The answer is a bit muddled because, unfortunately, international and domestic laws do not have a consistent definition of the precautionary principle or its various formulations. Generally, the weak precautionary principle states that governments should not delay regulation of an activity that poses a risk of substantial and irreversible harm even if scientific uncertainty remains over the degree or certainty of the risk. The strong precautionary principle takes the additional step of reversing the burden of proof – if someone wants to engage in an activity that poses such a risk, they have to affirmatively prove that their activity will not cause substantial and irreversible harm. Normally, of course, the burden of proving that an activity poses an unjustifiable risk would fall on the person or agency who files a lawsuit or administrative action to halt that activity. The strong precautionary principle flips that presumption and forces operators essentially to prove a negative proposition – i.e., their activities will not cause harm.

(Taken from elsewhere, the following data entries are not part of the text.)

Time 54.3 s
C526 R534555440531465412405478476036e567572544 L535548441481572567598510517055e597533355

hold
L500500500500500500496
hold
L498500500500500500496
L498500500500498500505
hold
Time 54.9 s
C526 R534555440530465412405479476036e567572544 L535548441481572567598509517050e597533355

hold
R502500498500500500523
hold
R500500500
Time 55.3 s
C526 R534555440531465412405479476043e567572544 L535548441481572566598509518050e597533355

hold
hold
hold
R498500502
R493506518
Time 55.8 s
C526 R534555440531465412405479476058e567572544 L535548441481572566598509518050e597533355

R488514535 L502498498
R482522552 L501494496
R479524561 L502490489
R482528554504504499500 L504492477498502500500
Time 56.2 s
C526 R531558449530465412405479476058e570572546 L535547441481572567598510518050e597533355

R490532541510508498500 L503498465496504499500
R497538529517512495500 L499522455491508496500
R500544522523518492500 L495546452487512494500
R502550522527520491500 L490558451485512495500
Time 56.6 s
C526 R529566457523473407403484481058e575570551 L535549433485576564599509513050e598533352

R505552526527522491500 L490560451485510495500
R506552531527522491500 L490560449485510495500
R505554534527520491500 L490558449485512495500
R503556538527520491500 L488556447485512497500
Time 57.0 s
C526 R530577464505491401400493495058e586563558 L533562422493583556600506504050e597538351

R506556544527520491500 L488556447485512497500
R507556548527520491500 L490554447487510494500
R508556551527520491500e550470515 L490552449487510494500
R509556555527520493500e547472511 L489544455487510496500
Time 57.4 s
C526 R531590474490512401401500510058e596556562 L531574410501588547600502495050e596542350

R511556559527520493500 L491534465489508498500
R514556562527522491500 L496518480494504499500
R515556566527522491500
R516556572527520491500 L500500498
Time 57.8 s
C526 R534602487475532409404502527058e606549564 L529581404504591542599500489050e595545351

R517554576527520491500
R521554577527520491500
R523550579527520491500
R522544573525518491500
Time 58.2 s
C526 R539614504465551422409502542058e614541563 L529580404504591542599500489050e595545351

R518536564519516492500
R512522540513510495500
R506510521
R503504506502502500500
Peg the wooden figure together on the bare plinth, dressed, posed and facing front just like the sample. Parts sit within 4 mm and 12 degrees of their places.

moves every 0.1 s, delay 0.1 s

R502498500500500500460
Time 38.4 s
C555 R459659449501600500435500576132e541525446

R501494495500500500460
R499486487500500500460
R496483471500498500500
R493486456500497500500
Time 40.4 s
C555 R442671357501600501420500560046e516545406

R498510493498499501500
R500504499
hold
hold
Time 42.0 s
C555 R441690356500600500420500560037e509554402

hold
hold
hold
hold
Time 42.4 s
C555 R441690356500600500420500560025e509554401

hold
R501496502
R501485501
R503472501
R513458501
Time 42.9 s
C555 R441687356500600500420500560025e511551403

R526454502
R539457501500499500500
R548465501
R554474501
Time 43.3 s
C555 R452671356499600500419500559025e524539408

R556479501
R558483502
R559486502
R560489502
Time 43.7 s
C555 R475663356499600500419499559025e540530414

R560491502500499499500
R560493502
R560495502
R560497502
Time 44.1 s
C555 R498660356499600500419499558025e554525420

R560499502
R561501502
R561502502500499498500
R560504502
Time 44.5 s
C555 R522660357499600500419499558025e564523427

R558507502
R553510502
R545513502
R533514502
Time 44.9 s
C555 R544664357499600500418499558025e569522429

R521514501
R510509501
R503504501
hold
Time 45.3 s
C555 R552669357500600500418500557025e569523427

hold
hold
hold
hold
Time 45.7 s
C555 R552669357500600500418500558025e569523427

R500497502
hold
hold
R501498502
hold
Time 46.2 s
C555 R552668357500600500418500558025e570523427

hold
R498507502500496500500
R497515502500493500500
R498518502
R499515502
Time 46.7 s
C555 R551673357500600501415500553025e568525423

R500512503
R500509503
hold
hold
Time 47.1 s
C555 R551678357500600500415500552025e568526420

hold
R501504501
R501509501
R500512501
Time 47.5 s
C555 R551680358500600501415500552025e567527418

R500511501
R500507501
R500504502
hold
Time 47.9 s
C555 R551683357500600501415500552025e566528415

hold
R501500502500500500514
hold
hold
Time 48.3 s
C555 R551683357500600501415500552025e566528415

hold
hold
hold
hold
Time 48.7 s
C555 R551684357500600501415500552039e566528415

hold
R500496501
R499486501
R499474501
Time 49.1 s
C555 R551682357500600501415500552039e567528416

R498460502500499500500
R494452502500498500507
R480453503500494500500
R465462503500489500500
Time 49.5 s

Not quite correct. While major stationary source usually trigger Clean Air Act permitting requirements under Title I by emitting criteria pollutants (under either the Prevention of Significant Deterioration program, or the non-attainment New Source Review program), other major sources can still require permits under other Title I requirements. The two major pathways relevant to climate intervention are: (1) the New Source Performance Standards (NSPS) and Existing Source Performance Standards (ESPS) programs, which can require controls on major emission sources of “pollutants” within certain industry categories named by EPA – even if those facilities don’t emit criteria air pollutants subject to NAAQS, and (2) the Prevention of Significant Deterioration program, which can require a major source to obtain a PSD permit in areas which are either in attainment, or for which EPA cannot determine whether they are in attainment. Because CO2 is a pollutant without a national ambient air quality standard and therefore EPA cannot determine whether any area in the U.S. meets NAAQS standards for CO2, EPA had previously argued that major CO2 emission sources must have a PSD permit. This stance, however, is seriously in question in light of the U.S. Supreme Court’s ruling in UARG v. EPA and the Trump Administration’s refusal to defend either the Tailoring Rule or the Clean Power Plan in court.
Ships operating in waters of the United States, including territorial seas, must obtain authorization for discharges of pollutants into those waters. EPA has relied on a general permit that applies to transportation ships operating in territorial waters, and other federal agencies have jurisdiction over discharges in the exclusive economic zone out to 200 miles (e.g., the Oil Pollution Act, the Ocean Dumping Act, and other federal laws governing energy production on offshore platforms). The more germane question – which we did discuss – is whether spraying sulfates into the air can constitute a discharge from a point source into waters of the United States if those particulates eventually settle onto those waters. The circuit courts have split on this particular issue, and the U.S. Supreme Court has heard oral argument on one case that will address a similar issue whether a facility discharges to groundwater (not a WOTUS) that eventually migrates into coastal waters.